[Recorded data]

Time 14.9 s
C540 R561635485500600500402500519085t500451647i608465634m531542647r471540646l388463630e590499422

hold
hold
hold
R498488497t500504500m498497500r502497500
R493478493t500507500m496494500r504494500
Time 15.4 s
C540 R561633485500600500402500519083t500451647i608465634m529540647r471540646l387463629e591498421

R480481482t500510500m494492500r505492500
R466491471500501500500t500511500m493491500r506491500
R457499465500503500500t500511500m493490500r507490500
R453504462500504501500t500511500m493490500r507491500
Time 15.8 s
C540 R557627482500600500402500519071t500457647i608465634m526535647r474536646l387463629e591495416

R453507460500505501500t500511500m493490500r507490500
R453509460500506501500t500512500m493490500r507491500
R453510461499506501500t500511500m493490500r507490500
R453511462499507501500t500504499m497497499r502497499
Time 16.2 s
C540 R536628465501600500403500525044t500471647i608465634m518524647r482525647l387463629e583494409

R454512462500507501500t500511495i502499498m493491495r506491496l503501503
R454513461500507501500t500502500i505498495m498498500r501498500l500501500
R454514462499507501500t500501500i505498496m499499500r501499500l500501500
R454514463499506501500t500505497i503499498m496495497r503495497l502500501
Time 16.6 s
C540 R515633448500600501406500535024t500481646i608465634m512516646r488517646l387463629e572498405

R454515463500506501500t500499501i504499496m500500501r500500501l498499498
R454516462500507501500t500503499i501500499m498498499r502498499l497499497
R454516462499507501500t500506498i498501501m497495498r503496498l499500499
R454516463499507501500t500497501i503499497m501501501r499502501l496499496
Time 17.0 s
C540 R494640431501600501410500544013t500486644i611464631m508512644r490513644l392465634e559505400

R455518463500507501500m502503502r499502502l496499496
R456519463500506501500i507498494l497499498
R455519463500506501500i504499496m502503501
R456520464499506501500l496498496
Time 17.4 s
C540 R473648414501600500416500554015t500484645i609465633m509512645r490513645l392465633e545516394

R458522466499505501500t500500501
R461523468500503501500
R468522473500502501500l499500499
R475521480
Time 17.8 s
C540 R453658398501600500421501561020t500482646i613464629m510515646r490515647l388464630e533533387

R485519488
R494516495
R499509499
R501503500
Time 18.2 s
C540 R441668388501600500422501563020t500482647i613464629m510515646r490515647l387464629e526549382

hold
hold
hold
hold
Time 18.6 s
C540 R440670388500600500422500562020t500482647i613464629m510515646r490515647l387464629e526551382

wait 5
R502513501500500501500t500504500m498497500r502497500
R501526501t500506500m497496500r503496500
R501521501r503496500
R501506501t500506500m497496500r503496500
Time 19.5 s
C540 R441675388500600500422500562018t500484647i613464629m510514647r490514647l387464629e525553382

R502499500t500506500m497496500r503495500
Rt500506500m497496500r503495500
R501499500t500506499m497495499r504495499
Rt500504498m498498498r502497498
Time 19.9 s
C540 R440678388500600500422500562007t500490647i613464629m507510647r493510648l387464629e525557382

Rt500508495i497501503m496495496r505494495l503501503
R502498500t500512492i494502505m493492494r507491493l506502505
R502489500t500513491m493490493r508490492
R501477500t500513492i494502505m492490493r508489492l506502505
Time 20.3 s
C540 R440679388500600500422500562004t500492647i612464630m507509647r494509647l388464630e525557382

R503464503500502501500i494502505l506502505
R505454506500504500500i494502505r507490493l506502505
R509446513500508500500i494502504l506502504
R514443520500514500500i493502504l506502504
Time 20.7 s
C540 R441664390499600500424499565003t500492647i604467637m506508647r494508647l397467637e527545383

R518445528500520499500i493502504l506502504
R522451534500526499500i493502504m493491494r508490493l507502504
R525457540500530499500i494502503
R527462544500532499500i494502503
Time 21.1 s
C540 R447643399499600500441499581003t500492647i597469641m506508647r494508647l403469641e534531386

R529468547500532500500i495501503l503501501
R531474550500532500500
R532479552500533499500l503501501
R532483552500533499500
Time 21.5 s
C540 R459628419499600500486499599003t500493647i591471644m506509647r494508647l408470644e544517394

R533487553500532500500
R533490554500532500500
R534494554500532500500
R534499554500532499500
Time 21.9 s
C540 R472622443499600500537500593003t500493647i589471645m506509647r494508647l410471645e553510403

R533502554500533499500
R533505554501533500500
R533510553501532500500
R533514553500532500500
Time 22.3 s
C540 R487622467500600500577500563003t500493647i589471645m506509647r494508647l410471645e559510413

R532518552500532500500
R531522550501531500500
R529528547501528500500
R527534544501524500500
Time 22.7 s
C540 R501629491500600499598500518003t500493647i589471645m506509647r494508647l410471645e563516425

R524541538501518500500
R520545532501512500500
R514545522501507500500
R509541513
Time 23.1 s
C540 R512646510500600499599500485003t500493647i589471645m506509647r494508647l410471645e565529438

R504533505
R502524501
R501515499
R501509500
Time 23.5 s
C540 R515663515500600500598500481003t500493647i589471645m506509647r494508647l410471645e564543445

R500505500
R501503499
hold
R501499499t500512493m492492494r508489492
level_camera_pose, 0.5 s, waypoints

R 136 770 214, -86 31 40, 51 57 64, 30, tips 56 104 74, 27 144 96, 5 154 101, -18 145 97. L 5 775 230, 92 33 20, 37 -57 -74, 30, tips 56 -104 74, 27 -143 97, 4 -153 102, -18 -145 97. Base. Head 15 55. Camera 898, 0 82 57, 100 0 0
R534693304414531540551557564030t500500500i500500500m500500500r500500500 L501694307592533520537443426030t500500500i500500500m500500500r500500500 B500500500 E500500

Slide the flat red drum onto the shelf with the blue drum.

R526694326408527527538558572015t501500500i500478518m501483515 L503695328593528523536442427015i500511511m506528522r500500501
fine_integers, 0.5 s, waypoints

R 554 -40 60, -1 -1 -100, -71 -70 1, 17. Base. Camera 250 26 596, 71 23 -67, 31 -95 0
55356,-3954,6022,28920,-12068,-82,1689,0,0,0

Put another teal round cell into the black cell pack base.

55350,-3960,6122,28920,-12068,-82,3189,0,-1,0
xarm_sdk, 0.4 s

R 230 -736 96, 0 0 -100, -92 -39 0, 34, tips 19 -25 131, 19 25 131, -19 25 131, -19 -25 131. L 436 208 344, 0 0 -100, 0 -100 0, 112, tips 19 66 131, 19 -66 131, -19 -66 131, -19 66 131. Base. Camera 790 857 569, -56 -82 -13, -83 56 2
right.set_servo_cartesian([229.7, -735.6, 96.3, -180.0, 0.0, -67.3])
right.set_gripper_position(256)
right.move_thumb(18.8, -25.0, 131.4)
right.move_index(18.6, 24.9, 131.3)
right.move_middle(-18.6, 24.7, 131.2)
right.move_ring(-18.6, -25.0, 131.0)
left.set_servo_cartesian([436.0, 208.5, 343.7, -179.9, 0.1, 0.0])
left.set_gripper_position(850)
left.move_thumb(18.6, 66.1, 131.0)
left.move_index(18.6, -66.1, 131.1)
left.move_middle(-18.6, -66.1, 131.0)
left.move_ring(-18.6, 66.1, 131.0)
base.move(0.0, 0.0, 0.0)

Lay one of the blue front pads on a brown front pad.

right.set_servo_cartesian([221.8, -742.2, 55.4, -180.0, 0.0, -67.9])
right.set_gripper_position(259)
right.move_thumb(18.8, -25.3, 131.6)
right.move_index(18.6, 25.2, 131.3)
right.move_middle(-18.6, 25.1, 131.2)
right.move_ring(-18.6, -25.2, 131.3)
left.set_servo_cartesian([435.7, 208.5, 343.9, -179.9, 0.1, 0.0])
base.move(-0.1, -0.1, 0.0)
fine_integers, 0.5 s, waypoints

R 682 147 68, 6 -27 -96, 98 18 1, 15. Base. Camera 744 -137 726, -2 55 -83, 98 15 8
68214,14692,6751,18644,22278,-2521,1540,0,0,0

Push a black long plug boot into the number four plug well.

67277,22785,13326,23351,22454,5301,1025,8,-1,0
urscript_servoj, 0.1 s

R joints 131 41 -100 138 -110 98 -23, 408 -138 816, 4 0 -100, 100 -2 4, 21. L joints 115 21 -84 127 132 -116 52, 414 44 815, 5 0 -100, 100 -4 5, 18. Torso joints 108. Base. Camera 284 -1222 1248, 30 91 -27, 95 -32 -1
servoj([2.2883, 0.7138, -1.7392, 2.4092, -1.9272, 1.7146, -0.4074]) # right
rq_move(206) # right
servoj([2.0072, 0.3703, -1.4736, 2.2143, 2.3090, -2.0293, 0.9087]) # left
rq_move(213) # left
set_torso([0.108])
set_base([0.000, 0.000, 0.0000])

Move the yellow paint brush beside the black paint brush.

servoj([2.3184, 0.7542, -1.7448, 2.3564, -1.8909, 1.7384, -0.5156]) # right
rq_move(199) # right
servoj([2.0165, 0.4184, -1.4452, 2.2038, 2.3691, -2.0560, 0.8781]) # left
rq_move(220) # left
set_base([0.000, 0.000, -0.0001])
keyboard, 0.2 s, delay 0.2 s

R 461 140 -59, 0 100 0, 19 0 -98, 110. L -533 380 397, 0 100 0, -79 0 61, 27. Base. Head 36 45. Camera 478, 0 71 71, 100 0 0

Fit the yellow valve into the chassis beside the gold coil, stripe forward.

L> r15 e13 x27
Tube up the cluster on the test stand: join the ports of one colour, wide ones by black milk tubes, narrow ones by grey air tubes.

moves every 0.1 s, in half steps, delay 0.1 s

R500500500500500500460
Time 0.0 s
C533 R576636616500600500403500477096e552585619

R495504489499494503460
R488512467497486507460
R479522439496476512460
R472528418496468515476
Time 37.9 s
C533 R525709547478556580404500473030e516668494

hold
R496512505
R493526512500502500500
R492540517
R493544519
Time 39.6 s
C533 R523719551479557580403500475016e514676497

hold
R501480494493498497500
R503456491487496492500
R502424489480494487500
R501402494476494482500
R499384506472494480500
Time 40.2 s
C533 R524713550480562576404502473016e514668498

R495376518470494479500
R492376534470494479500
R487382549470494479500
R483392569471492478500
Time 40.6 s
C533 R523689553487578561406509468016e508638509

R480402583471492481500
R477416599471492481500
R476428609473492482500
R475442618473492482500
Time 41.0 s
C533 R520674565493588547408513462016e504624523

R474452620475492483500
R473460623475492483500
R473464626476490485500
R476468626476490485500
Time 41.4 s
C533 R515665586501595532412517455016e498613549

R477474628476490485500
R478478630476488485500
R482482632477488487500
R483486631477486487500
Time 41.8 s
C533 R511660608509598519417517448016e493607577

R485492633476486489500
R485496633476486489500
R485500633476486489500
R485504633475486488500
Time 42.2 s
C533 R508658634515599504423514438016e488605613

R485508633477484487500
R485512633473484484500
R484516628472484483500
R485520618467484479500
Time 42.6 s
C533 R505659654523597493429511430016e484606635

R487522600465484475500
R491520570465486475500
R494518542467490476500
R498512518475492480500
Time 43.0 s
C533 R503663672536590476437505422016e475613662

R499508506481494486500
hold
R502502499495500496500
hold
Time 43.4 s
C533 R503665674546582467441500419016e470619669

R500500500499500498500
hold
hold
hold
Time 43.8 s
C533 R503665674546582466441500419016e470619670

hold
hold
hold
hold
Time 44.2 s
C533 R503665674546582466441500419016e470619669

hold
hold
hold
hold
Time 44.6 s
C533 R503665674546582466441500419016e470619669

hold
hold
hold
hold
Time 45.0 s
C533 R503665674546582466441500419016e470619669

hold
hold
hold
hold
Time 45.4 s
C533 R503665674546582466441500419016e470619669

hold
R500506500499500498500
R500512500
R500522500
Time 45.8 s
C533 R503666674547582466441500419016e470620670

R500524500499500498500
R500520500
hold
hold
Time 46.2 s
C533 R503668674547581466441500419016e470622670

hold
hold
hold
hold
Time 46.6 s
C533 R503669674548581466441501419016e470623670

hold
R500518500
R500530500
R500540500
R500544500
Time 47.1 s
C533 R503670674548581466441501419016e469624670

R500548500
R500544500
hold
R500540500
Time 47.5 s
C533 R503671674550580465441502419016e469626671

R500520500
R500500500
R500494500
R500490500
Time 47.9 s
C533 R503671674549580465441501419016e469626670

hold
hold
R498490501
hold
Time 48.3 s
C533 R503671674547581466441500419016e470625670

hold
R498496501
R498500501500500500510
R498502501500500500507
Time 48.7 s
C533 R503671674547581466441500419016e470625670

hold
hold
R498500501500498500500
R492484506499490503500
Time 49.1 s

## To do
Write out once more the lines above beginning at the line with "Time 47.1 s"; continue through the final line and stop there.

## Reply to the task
Time 47.1 s
C533 R503670674548581466441501419016e469624670

R500548500
R500544500
hold
R500540500
Time 47.5 s
C533 R503671674550580465441502419016e469626671

R500520500
R500500500
R500494500
R500490500
Time 47.9 s
C533 R503671674549580465441501419016e469626670

hold
hold
R498490501
hold
Time 48.3 s
C533 R503671674547581466441500419016e470625670

hold
R498496501
R498500501500500500510
R498502501500500500507
Time 48.7 s
C533 R503671674547581466441500419016e470625670

hold
hold
R498500501500498500500
R492484506499490503500
Time 49.1 s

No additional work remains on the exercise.